In xupdf, a node is a cell containing a PDF document, and the anchors and links are defined implicitly by the xanalogical transclusions and xulinks.

A PDF scrollblock, on the other hand, is very different: no cell, no cellview! The architecture needs to support all these.

Interfaces

Now, the picture gets clearer: the whole structure of the current buoy view should be defined by a single facade:

Important Invariant (a la ZZstructure dimension): if node A, anchor A.1 shows a link X to node B anchor B.4, hen after B.setFocus(B.4), node B will show the link X as well.

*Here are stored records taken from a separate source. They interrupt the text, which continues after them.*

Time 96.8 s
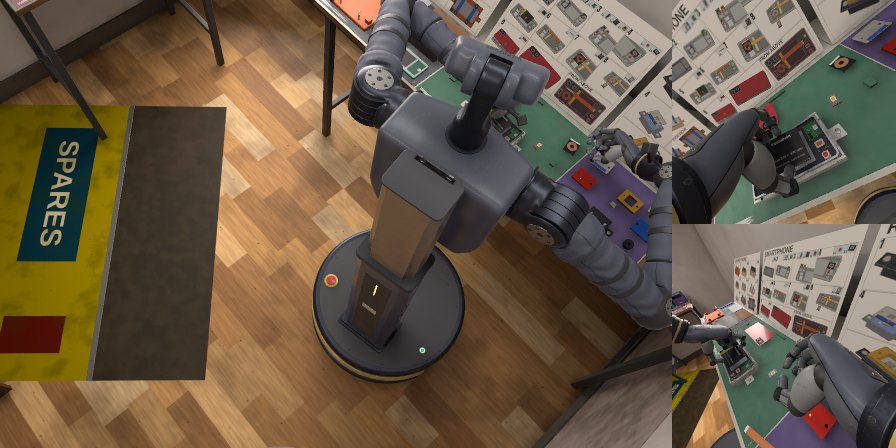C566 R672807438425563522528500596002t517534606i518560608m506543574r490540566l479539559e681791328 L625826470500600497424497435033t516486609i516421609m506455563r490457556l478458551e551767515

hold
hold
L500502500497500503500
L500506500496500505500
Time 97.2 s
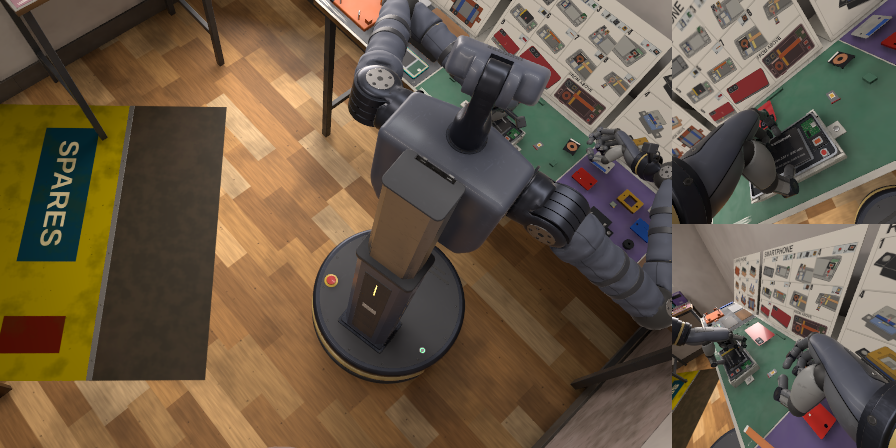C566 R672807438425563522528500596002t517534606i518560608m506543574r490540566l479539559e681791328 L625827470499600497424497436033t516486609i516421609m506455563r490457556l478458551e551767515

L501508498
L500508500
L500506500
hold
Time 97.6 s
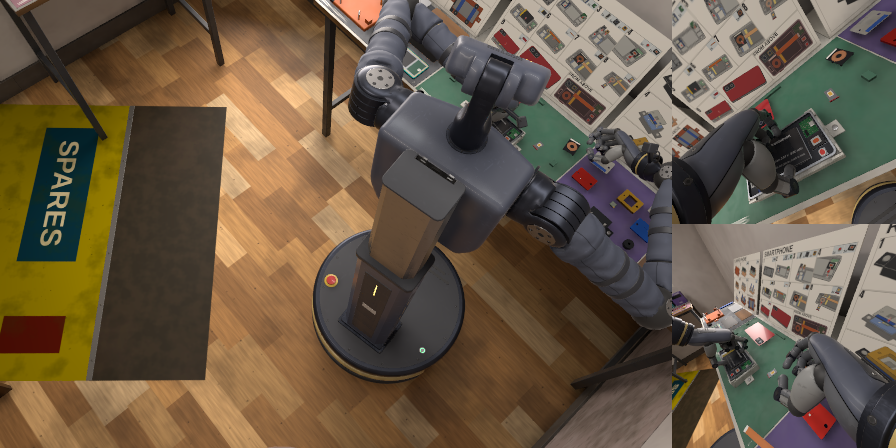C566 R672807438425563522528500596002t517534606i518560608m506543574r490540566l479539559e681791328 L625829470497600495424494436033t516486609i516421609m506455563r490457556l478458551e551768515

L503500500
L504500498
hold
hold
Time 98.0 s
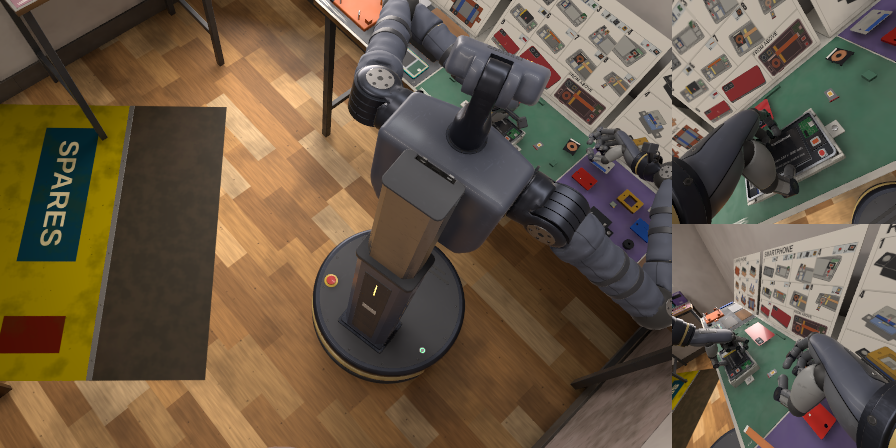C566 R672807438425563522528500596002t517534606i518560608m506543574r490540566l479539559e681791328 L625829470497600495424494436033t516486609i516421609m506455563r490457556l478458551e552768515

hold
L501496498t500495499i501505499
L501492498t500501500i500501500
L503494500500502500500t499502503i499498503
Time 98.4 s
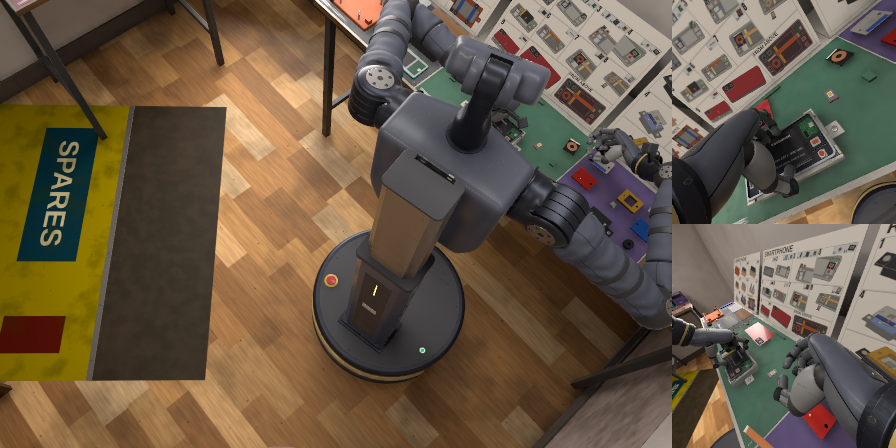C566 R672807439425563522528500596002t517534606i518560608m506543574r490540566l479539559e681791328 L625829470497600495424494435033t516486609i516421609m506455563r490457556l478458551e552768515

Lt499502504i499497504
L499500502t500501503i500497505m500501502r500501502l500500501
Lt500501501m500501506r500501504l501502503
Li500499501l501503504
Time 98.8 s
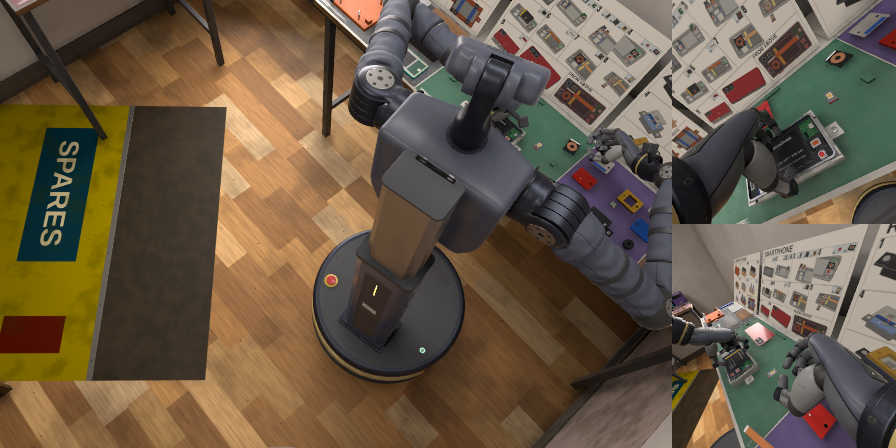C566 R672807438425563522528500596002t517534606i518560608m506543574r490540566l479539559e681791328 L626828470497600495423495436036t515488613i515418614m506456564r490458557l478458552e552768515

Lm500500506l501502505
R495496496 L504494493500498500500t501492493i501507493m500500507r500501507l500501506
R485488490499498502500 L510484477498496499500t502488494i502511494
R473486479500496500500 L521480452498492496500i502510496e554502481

The linkId passed to BuoyLinkListener must be unique for each node and the identifies the link -- it must be the same in both directions. The previous invariant in code is an invariant which these interfaces must obey:

// mainnode1's BuoyLinkListener set to l.

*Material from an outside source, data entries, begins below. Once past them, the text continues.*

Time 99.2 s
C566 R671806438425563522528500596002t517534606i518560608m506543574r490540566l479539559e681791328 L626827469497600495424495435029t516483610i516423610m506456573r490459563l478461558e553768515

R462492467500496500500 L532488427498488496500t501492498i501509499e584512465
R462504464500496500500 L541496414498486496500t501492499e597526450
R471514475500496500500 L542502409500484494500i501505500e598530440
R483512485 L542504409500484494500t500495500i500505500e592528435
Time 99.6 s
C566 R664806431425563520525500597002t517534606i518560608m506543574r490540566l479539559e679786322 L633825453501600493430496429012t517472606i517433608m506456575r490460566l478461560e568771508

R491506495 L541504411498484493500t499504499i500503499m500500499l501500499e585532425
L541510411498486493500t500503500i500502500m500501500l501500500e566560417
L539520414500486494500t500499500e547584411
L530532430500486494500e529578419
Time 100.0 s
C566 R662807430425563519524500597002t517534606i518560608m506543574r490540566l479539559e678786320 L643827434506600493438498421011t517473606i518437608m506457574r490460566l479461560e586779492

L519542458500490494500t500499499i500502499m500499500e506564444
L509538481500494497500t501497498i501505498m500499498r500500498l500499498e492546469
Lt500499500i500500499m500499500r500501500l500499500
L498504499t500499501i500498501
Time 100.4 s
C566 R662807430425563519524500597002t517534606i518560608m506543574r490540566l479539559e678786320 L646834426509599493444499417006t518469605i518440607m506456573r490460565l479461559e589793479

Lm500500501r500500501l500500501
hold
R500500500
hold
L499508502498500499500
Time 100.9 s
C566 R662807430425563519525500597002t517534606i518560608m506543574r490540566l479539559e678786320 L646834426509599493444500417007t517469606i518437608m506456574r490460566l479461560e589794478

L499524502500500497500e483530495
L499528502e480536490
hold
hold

mainnode1.renderMain(...);
// l.link(d, *, nodetype2, L, A) got called as callback

mainnode2 = nodetype2.createMainNode(L, A, l)
mainnode2.renderMain(...);
// l.link(-d, *, nodetype1, L, B) MUST GET CALLED

Of course, if the underlying data structure is modified between the calls to renderMain, the invariant need no longer hold.

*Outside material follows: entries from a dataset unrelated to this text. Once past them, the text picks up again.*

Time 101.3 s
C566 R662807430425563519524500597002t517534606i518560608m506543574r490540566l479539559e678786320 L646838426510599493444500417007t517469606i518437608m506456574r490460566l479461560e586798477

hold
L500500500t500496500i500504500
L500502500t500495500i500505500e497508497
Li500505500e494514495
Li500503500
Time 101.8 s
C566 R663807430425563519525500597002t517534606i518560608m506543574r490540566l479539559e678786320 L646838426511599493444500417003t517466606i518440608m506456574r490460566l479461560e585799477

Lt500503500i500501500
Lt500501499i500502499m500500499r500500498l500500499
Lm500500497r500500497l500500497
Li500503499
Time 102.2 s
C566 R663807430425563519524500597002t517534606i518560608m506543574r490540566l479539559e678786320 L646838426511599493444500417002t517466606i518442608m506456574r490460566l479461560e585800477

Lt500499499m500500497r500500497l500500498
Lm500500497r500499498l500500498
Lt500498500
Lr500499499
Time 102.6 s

The coordsys the main view is being rendered into defines the extent by its (modified) unit square; this extent is not binding but more like a hint.

Matcher structure can separate left&right links and know which way

Now, to make things clear, the call sequence for RealBuoyViewManager is

In the diagram, we first see RealBuoyViewManager render the view, calling BuoyViewMainNodeA to render the main node and getting a callback through the BuoyLinkListener interface about a link. This causes it to call BuoyViewNodeTypeB to render the buoy.

Then, the mouse click comes which takes the focus to the buoy of type B. Its node type object is called to create the new focus object. Then, the render pattern is repeated, but now with BuoyViewMainNodeB in the focus.

The semi-pluggable implementation

In this implementation of the BuoyViewMainNode and BuoyViewNodeType interfaces, the node and link types are almost pluggable. There are naturally some problems with full pluggability, due to the bidirectionality of the links: some node types will only match some other node types, etc.

As the main example, consider the above case with ZZ cell nodes, PP canvases and scrollblocks. The ZZ cell nodes and PP canvases are both in ZZstructure and use cellviews so they can be handled by the same linking managers, but the scrollblocks cannot.

The following diagram shows the current arrangement, where the pluggability is handled through the interfaces CellBuoyViewNodeType (where the concrete cbvnodetypes create their respective mainnodes) and CellBuoyViewLinker.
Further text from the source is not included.